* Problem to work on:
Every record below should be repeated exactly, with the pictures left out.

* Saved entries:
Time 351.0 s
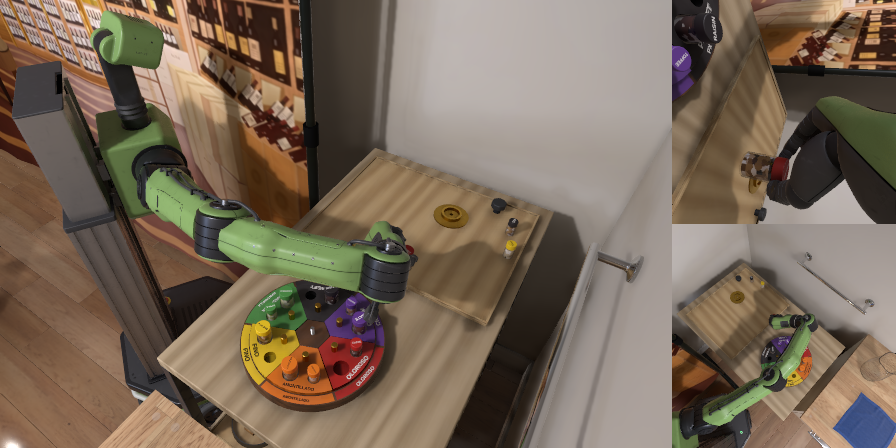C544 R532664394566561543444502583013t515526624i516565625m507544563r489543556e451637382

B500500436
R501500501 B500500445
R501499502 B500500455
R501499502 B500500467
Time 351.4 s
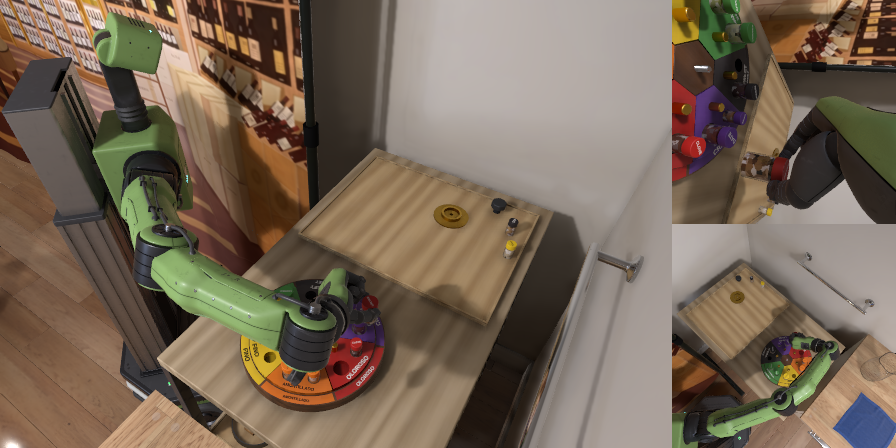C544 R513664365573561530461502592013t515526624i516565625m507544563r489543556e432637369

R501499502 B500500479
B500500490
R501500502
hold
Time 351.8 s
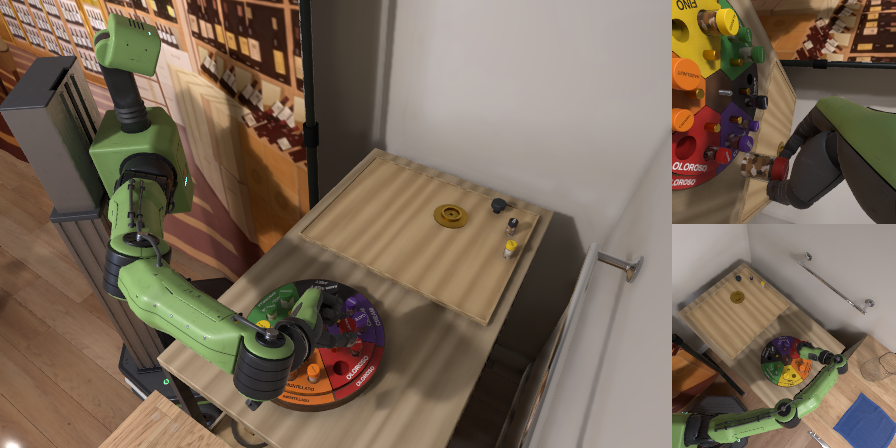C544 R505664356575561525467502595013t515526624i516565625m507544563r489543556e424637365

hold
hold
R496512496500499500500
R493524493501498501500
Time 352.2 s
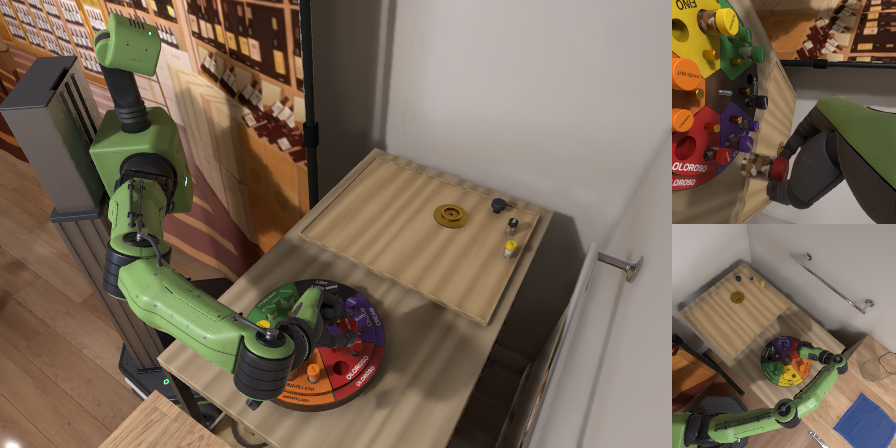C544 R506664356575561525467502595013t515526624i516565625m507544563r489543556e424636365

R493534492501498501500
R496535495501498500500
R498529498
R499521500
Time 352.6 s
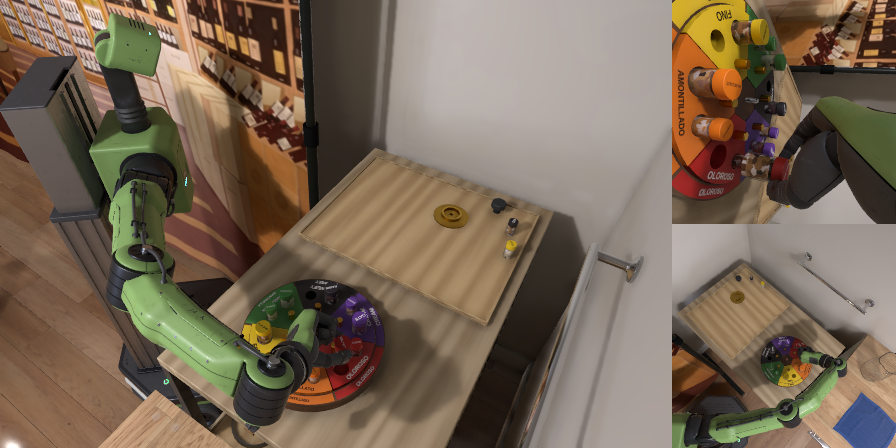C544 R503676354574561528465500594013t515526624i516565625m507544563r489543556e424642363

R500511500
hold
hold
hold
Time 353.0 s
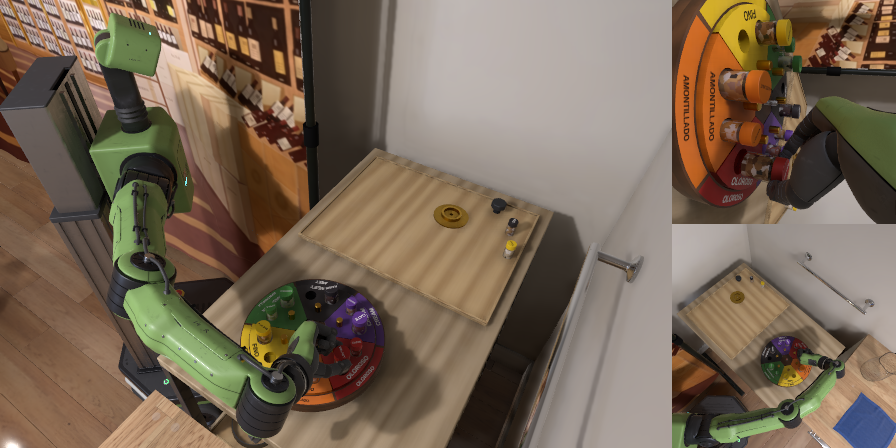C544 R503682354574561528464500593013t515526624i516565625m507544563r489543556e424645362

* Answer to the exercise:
Time 351.0 s
C544 R532664394566561543444502583013t515526624i516565625m507544563r489543556e451637382

B500500436
R501500501 B500500445
R501499502 B500500455
R501499502 B500500467
Time 351.4 s
C544 R513664365573561530461502592013t515526624i516565625m507544563r489543556e432637369

R501499502 B500500479
B500500490
R501500502
hold
Time 351.8 s
C544 R505664356575561525467502595013t515526624i516565625m507544563r489543556e424637365

hold
hold
R496512496500499500500
R493524493501498501500
Time 352.2 s
C544 R506664356575561525467502595013t515526624i516565625m507544563r489543556e424636365

R493534492501498501500
R496535495501498500500
R498529498
R499521500
Time 352.6 s
C544 R503676354574561528465500594013t515526624i516565625m507544563r489543556e424642363

R500511500
hold
hold
hold
Time 353.0 s
C544 R503682354574561528464500593013t515526624i516565625m507544563r489543556e424645362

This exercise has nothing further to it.